Clearwater, a New York-based investment firm, invested $15 million in the Mumbai-based marine operation and construction company Dolphin Offshore Enterprises India through foreign currency convertible bonds.
The FCCBs, if converted, would give Clearwater a 21 per cent stake in the company.
The FCCBs were listed on the Singapore Stock Exchange. Rabo Bank of Singapore arranged the deal, wherein the FCCBs can be converted into equity shares of Rs 450 a share.
Dolphin Offshore Joint Managing Director Satpal Singh declined to comment on the issue. "The company has raised $15 million FCCBs successfully," he said.
According to analysts, Clearwater reserved the option of converting the FCCBs into equity shares. It could also trade the FCCBs on the Singapore exchange. The company has also borrowed over Rs 87 crore from ICICI Bank and UTI for financing its expansion programme.

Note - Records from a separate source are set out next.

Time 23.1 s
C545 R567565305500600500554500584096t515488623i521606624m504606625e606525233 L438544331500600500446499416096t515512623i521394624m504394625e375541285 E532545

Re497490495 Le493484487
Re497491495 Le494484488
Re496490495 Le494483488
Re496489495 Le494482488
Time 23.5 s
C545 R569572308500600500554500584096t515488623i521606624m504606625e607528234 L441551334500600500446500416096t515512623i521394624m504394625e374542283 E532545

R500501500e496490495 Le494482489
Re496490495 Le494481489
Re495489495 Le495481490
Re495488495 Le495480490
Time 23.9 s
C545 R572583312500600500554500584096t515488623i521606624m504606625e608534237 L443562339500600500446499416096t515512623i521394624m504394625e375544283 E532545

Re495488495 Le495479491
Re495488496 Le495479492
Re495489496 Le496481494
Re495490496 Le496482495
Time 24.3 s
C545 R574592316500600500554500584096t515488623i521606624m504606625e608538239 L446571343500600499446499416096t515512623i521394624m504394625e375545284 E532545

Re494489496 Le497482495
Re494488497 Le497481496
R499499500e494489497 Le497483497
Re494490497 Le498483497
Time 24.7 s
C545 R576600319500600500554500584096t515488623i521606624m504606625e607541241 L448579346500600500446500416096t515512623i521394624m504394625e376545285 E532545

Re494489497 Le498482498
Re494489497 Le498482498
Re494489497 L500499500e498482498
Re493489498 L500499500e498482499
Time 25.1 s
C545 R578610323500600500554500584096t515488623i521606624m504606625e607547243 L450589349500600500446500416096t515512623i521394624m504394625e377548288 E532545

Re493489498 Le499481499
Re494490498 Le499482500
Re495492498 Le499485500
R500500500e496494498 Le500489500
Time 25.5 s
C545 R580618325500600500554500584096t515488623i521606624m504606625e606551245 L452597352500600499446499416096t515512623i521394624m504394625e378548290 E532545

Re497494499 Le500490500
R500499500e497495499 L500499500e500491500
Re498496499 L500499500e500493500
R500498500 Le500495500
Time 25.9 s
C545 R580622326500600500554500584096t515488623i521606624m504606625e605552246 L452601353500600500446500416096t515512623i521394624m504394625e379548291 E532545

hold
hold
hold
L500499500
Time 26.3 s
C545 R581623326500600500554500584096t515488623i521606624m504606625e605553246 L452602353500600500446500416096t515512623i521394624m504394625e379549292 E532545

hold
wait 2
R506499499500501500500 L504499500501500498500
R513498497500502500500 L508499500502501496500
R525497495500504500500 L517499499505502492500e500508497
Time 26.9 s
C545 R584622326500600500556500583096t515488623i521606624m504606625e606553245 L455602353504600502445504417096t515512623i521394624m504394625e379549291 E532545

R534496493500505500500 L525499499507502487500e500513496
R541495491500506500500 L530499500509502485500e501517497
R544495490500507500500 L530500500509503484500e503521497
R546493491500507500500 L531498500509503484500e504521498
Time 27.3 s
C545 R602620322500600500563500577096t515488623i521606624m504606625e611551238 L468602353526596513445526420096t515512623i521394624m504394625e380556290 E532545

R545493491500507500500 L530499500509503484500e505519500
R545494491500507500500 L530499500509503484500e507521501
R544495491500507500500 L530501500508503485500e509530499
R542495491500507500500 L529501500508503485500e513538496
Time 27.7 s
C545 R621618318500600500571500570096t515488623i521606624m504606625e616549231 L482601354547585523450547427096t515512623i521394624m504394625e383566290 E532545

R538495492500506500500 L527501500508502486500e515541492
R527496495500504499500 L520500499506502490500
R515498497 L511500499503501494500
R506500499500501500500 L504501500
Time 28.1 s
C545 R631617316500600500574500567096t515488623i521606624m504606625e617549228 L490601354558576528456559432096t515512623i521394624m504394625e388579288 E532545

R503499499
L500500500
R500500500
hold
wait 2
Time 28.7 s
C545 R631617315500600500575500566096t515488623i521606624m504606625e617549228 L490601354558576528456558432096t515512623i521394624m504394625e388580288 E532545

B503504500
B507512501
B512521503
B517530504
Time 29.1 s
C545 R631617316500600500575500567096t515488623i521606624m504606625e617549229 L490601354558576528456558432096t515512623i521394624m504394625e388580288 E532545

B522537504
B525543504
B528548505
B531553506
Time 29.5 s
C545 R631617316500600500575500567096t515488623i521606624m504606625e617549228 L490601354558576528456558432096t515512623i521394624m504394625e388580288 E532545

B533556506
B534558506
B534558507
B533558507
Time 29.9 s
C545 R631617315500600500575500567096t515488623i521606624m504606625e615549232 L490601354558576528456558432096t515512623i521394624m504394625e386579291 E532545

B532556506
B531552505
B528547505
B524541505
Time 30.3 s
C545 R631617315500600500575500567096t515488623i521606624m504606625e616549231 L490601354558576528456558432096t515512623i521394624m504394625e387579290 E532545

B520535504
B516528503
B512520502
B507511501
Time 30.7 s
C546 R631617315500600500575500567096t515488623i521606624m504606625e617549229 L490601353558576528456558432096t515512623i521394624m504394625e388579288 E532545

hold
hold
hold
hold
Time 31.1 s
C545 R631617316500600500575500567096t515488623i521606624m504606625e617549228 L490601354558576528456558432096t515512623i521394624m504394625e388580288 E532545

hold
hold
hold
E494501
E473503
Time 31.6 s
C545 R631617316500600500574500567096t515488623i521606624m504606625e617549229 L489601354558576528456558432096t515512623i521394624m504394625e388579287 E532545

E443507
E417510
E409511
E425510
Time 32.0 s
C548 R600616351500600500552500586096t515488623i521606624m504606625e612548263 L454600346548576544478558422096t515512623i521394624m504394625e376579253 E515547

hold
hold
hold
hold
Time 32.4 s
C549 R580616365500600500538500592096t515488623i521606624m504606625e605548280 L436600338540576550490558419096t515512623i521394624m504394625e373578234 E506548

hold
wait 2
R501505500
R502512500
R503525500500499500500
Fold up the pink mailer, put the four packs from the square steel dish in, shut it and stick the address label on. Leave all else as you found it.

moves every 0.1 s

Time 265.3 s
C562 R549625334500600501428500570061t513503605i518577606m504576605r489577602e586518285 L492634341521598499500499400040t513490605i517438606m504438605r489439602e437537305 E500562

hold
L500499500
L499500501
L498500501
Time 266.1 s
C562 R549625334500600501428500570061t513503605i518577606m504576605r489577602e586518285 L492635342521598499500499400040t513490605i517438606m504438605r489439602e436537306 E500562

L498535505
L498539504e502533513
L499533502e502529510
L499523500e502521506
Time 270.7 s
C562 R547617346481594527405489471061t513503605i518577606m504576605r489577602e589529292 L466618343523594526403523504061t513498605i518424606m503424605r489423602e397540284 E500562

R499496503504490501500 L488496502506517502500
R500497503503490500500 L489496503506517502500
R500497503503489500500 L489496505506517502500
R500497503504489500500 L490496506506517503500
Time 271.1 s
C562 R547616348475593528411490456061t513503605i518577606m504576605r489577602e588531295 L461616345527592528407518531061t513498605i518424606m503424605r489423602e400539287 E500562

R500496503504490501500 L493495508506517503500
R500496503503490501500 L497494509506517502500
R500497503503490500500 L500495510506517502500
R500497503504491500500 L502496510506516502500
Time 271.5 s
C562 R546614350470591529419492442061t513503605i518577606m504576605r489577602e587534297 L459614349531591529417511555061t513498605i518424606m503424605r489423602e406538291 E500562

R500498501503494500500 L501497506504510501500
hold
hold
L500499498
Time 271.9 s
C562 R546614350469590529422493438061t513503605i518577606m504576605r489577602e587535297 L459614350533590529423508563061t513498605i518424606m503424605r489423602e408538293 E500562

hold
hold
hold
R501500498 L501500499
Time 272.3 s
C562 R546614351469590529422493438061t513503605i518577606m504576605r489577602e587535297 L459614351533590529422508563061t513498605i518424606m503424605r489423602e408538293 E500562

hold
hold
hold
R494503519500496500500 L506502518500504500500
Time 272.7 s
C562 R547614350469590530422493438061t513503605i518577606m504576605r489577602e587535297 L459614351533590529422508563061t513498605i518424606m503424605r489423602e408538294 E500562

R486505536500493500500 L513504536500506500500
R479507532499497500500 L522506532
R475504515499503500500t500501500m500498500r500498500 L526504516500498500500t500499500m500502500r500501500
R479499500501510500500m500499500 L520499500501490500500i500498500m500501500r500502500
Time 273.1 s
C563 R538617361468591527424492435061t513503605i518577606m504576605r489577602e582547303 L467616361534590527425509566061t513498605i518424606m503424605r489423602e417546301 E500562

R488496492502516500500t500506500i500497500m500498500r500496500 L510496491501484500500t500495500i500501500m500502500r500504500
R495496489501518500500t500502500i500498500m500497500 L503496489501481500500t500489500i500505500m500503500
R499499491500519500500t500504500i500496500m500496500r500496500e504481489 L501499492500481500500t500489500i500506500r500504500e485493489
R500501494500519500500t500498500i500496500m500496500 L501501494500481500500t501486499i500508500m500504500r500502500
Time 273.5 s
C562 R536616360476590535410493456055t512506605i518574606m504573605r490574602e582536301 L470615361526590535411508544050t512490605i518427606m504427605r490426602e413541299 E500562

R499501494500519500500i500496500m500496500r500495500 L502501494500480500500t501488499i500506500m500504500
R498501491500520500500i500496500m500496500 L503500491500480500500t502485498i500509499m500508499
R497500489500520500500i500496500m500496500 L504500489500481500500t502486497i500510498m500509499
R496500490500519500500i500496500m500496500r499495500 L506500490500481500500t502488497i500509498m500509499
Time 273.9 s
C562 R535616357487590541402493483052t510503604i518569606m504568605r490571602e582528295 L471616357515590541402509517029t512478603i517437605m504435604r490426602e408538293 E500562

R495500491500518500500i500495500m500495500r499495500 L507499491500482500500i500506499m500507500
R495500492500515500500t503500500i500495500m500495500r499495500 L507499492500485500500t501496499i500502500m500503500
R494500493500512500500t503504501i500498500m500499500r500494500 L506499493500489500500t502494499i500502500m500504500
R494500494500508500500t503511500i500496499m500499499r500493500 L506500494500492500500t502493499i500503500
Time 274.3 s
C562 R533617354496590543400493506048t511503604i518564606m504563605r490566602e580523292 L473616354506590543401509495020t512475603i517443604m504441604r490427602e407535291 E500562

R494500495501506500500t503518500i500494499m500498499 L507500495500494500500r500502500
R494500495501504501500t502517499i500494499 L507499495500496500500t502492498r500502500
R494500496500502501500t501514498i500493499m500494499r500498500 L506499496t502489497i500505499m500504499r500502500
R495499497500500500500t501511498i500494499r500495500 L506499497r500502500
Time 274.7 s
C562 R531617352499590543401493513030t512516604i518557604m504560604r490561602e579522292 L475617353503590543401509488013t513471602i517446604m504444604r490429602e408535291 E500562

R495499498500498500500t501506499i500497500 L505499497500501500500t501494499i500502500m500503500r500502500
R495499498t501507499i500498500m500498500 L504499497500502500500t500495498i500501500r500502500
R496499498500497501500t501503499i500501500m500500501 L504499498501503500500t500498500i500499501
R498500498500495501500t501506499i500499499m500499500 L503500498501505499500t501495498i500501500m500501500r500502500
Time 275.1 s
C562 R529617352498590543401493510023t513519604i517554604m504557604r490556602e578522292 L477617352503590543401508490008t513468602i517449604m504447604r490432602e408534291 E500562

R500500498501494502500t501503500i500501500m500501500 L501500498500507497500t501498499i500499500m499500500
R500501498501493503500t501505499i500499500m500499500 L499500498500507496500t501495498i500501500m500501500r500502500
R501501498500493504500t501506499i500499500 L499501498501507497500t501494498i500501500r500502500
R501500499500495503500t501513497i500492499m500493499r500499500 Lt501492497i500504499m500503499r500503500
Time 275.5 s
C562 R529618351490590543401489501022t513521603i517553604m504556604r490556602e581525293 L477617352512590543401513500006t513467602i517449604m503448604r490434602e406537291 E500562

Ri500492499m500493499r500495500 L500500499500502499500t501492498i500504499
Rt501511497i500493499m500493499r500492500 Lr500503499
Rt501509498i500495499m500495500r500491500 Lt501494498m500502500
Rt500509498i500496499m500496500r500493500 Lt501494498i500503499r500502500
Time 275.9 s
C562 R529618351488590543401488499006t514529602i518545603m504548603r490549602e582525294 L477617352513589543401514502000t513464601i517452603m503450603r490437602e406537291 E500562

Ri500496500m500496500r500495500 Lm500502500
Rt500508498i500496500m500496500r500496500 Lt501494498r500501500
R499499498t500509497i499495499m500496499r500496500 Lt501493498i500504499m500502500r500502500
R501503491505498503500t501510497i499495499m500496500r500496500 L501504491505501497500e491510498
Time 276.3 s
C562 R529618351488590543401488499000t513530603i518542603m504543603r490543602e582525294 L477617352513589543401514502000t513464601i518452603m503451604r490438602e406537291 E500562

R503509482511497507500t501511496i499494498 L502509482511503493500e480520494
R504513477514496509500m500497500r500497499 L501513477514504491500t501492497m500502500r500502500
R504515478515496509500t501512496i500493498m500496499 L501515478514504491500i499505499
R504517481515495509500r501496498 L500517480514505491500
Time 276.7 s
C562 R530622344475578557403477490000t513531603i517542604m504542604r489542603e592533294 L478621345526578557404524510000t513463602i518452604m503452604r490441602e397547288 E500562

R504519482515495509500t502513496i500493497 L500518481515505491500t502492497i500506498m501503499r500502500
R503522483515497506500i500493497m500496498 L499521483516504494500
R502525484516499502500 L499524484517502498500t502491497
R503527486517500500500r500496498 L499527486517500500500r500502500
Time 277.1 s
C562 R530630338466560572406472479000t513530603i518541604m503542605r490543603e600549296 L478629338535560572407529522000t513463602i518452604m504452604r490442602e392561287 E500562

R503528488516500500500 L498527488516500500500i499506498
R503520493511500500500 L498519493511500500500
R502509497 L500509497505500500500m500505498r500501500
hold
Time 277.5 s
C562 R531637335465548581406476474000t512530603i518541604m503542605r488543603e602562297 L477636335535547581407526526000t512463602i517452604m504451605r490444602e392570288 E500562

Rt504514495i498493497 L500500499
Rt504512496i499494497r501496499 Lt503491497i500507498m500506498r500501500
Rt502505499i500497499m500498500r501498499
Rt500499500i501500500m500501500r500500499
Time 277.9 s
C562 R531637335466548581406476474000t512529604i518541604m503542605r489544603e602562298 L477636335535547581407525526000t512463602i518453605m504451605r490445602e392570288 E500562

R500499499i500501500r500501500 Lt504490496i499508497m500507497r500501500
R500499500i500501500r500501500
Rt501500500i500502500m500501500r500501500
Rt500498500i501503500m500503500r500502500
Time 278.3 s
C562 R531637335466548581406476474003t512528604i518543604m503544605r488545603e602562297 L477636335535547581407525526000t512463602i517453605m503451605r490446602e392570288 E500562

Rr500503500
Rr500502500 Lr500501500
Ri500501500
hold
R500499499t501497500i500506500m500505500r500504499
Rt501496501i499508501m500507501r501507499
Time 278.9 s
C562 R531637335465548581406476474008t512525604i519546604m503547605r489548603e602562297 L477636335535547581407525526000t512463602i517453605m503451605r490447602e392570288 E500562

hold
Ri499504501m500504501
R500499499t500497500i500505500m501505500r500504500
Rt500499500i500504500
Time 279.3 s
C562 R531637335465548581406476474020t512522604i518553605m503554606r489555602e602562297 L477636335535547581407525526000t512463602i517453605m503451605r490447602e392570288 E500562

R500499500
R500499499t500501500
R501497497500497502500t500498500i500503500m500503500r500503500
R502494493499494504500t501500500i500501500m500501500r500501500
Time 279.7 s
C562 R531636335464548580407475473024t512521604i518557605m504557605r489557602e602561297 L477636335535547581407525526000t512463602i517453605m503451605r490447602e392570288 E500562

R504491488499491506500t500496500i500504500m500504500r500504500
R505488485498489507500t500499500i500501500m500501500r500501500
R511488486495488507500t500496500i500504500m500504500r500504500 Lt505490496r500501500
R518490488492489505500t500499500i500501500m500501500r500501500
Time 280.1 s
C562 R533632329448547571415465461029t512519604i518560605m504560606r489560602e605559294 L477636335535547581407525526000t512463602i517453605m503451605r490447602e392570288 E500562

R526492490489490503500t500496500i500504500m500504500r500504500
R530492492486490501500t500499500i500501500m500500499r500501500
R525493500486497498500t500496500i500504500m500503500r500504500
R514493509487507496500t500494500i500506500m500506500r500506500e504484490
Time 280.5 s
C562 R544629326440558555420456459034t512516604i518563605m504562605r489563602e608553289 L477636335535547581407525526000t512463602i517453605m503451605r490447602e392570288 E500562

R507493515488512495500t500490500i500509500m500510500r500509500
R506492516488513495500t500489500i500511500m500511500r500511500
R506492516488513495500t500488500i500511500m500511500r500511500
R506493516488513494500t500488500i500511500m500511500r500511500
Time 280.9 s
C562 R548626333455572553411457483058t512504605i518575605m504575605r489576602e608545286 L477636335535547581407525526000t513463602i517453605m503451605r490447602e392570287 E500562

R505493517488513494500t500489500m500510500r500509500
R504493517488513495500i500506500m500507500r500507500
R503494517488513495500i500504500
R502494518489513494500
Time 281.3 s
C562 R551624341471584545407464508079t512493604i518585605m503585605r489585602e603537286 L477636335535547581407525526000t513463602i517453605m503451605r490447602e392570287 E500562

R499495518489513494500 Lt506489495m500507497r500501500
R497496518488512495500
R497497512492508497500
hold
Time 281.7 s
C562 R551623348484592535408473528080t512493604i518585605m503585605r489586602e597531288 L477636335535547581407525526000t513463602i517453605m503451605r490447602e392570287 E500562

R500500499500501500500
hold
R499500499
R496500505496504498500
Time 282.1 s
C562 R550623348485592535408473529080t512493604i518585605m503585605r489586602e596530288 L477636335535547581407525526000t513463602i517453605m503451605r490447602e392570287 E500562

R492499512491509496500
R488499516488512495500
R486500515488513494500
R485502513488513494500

Dolphin Offshore has issued letter of intent to Bhavnagar-based shipyard Alcock Ashdown (Gujarat) for building of two workboat-cum-supply vessels costing $6.65 million apiece. The vessels would be delivered by September 2007.
Singh said, "There is no immediate plans to offload further stake. We may consider further divestment of shareholding at the next stage of growth."
The offshore activities of Dolphin Offshore, promoted by Rear Admiral Kirpal Singh, includes diving, underwater services (air, mixed gas and saturation diving), fabrication, platform topside installation and marine constructions with rig repair services, Singh added.
The clientele of the company includes ONGC, L&T, IOC, HPCL, SCI, GE Shipping and Coast Guard.